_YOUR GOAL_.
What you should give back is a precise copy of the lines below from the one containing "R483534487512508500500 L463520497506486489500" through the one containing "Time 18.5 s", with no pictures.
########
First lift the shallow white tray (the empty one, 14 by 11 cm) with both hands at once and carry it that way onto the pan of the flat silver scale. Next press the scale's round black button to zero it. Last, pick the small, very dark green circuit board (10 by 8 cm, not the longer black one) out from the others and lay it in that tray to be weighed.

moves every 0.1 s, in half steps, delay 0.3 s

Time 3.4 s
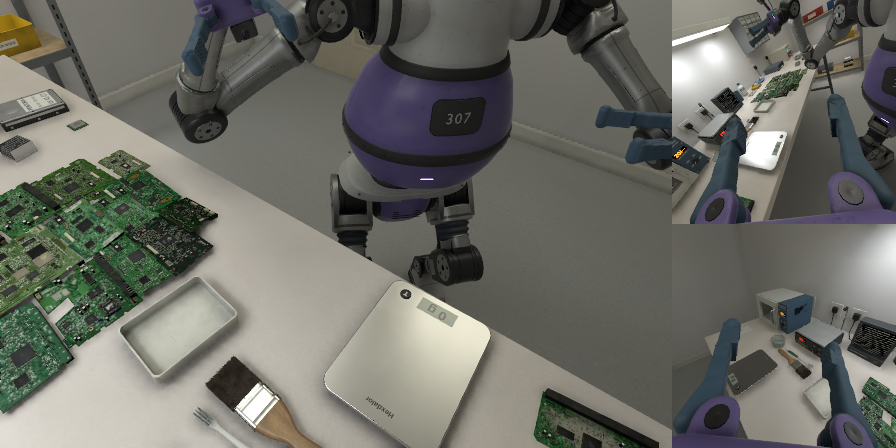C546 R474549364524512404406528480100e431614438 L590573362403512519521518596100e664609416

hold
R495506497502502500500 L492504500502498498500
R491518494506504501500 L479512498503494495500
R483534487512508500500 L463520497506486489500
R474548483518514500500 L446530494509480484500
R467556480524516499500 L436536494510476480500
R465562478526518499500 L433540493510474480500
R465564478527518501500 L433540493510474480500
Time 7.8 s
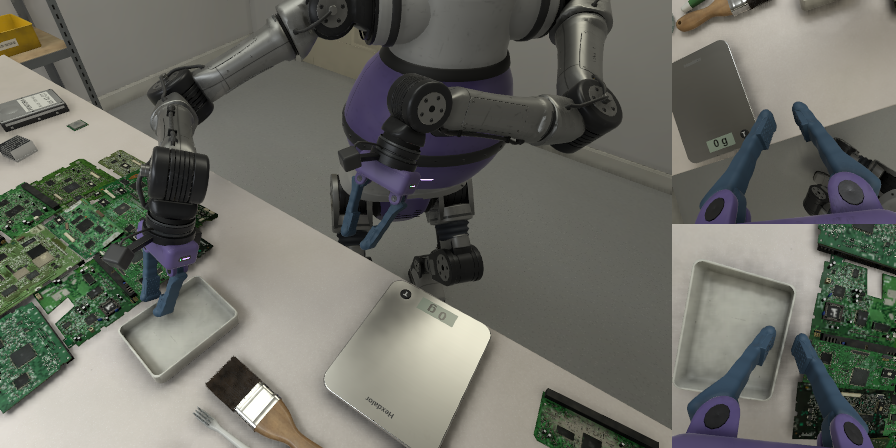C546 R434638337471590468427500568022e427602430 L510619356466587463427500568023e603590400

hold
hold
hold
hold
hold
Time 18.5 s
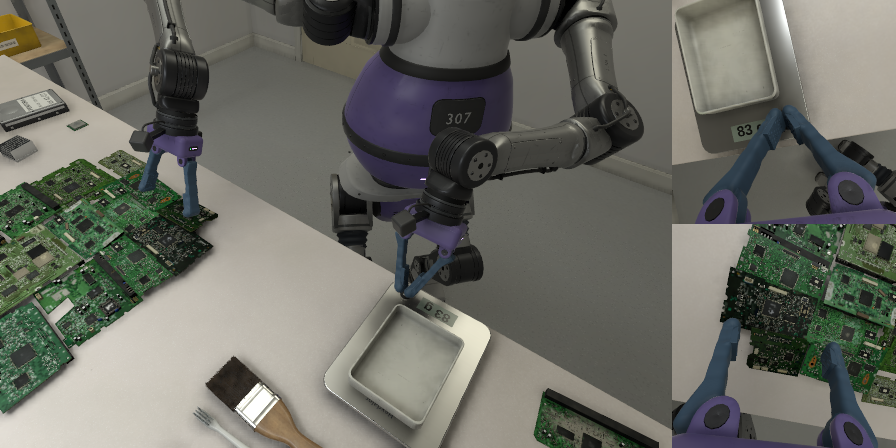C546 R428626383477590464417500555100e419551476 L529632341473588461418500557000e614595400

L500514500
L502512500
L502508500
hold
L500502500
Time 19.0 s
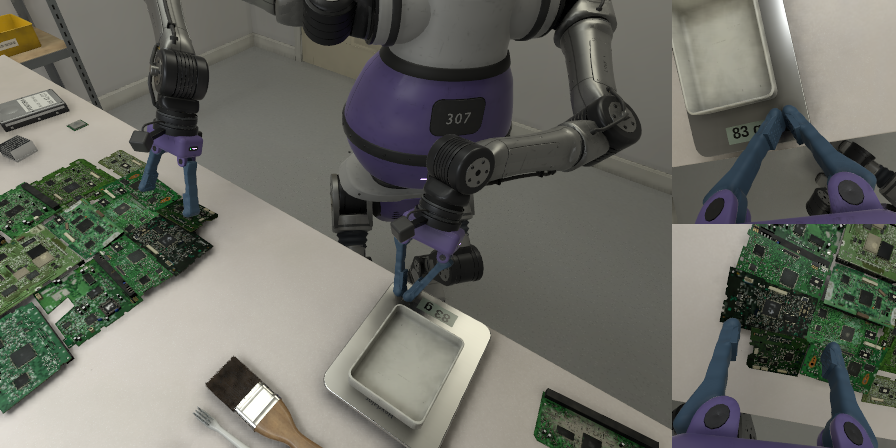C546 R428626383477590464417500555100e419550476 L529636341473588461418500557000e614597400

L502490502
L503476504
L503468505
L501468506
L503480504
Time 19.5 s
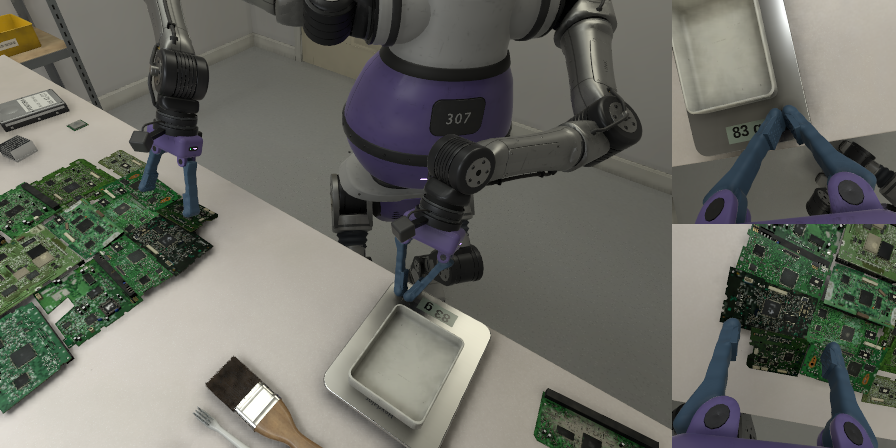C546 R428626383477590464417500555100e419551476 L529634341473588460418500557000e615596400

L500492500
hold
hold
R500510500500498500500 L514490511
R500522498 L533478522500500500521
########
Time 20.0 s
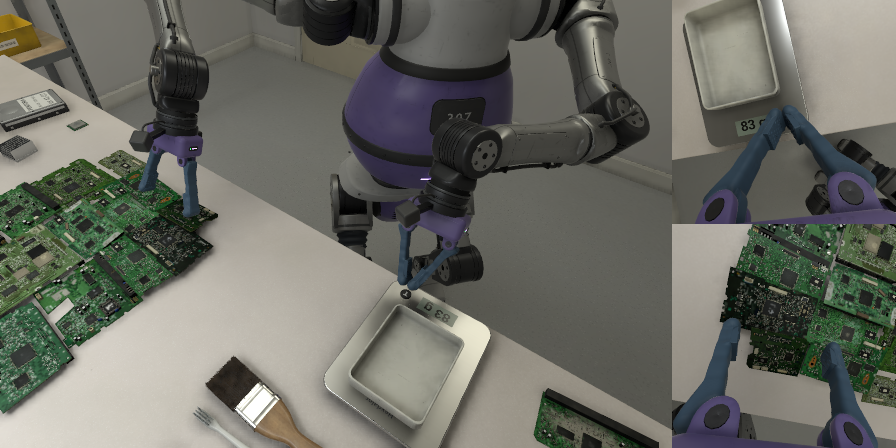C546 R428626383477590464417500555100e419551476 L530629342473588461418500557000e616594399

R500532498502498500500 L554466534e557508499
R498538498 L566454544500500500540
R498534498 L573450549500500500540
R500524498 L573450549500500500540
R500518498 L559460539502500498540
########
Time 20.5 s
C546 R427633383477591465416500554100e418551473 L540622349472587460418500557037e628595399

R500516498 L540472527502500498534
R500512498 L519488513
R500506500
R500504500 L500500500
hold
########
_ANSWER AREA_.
R483534487512508500500 L463520497506486489500
R474548483518514500500 L446530494509480484500
R467556480524516499500 L436536494510476480500
R465562478526518499500 L433540493510474480500
R465564478527518501500 L433540493510474480500
Time 7.8 s
C546 R434638337471590468427500568022e427602430 L510619356466587463427500568023e603590400

hold
hold
hold
hold
hold
Time 18.5 s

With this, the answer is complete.